Kasutaja:Ehitaja/A Short Introduction to Estonian Wikiquote

Allikas: Vikitsitaadid

A Short Introduction to Estonian Wikiquote: some additions to the presentation given on the CEE wikiconference on 7 Nov 2021.

What has been going on in Estonian Wikiquote and why?[muuda]

Over the last year and a half, the project has grown beyond any expectations in quantity and quality. The main body of work has been mainly carried out by two co-workers, while the others have been assisting with smaller contributions and technical support. Sizewise, 1,000 pages have become 8,000, and among the Wikiquote language versions, the Estonian version has risen from 35th to the 7th place. Simultaneously, we have placed emphasis on introducing female authors and artists, our neighboring and other smaller cultures, and other lesser-known cultural areas.

Why are we doing this? We started with a quantitative effort at first just because there was a shortage of basically everything and we wanted to see how much we could do to fill the giant hole. The other goals have been added in time to showcase the authors and cultures that are less well known than they should be.

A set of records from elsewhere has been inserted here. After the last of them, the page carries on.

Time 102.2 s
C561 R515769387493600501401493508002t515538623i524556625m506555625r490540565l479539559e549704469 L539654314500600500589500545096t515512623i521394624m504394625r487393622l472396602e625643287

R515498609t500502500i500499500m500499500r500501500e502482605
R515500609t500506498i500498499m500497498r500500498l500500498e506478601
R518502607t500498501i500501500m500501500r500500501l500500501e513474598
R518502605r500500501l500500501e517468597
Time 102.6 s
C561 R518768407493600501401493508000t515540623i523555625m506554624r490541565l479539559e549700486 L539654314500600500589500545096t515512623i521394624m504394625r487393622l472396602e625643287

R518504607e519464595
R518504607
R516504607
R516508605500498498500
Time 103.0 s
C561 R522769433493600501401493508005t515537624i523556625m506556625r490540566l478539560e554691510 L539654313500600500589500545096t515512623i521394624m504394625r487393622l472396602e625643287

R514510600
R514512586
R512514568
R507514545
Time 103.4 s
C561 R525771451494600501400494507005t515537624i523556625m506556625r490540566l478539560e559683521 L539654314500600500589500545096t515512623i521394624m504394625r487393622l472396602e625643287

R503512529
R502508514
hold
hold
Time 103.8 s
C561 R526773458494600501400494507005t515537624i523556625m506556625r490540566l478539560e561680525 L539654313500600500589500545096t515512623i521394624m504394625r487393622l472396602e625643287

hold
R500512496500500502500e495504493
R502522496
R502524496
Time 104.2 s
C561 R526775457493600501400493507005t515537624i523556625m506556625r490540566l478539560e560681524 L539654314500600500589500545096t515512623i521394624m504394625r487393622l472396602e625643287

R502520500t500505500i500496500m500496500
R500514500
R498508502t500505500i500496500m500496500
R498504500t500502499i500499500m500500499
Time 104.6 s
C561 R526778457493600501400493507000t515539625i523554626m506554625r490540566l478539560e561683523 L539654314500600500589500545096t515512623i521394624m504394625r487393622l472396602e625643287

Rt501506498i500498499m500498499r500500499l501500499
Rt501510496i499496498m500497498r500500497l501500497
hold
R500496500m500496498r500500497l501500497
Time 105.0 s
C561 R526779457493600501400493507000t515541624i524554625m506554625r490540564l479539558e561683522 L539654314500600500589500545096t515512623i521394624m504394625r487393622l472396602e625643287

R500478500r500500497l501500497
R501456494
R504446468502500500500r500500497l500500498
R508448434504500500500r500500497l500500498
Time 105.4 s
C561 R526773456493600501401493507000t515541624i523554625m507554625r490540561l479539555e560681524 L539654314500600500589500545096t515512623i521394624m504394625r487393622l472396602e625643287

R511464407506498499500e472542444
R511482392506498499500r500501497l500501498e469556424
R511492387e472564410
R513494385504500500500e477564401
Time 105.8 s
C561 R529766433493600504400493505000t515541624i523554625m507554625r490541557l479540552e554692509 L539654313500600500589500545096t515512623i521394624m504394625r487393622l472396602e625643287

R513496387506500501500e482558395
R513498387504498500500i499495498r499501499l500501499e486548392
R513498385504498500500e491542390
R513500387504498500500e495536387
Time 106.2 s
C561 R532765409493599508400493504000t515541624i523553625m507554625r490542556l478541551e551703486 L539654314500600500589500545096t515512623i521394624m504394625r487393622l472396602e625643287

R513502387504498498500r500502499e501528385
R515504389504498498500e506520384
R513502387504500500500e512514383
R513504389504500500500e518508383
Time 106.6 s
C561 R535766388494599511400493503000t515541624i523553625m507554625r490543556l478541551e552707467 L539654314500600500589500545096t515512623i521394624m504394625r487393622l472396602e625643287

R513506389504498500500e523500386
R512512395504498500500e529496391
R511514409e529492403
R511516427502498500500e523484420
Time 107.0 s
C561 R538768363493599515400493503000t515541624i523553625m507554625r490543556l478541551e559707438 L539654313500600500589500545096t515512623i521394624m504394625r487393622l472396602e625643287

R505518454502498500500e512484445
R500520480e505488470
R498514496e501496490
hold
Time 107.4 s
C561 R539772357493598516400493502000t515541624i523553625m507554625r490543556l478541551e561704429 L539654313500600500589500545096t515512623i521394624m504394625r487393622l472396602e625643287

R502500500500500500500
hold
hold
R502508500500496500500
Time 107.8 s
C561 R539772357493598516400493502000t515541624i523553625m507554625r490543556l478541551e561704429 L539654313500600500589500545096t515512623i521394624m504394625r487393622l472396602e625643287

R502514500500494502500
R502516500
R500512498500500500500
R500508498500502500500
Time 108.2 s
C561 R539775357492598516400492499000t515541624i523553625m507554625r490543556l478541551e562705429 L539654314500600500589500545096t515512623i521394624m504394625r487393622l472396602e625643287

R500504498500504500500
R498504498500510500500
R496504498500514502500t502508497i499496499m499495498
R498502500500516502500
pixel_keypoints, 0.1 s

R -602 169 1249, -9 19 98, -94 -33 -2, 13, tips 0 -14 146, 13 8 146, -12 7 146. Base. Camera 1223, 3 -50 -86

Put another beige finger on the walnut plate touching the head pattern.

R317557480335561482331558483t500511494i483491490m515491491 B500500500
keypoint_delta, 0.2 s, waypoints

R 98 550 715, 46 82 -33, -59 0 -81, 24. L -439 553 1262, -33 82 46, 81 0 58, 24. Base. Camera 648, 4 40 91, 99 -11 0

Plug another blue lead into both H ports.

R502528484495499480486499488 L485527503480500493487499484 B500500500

As both main collaborators of the Estonian Wikiquote have a strong theoretical background - a semiotician and a philosopher -, during the practical work we have apparently paid more attention than is customary for Wikiprojects to attempts for establishing a systematic basis that would allow us to act more thoughtfully and efficiently. Therefore, we have also invented new techniques and made various observations that might possibly be also useful in other Wikiprojects.

Where did it all start[muuda]

In the beginning, there was the sordid observation that one of our teachers, Marju Lepajõe, a prominent classical philologist, was missing from the Wikiquote. While correcting the error, we noticed that the whole project was quite abandoned with only a single non-Estonian speaking Finn wandering among the ruins, like a hedgehog in Babylon. Initially we just improvised, gradually added some content and cleaned up some of the trash heap that had accumulated over the years. In doing so, we came up with further ideas of what could be done. We looked at how things have been done in other Wikiquotes and different Estonian quote sites but found that there was not much to imitate, so we established our own practices, building most systems from scratch.

The intensive work really started when one of our colleagues somewhat unexpectedly created a "quote of the day" feature on the front page, so there was a sudden need to fill it with something. We had discussed the idea before and thought that we didn't have the time and energy to produce anything new for each and every day. However, as necessity is the mother of whatever, we discovered that this new task was, actually, manageable. We thought we didn't want to fill the front page with random trivialities, so we tried to come up with a system. The use of authors born on the same day seemed logical. Thus, we kept on the production until we met with the problem of hypercanonization.

Against the canon[muuda]

During the digitization of culture, the cultural canon tends to intensify: digitally, the works of a small number of male authors in major European cultures are gaining an even greater share and position than they did in the analogue culture, while everyone else is becoming increasingly marginalized. In the context of attention, such hypercanonization works in much the same way as the internet celebrity phenomenon, in which some subjects become very famous because they, well, are famous. Those who already have grasped the public attention gain more and more, but women, small cultures, certain genres, themes etc., are left out. Of course, there are some exceptions here - for example, computer games and animated films often tend to acquire a non-intuitive relevance in many Wikiprojects - but the principle generally applies. We have been trying to resist that effect.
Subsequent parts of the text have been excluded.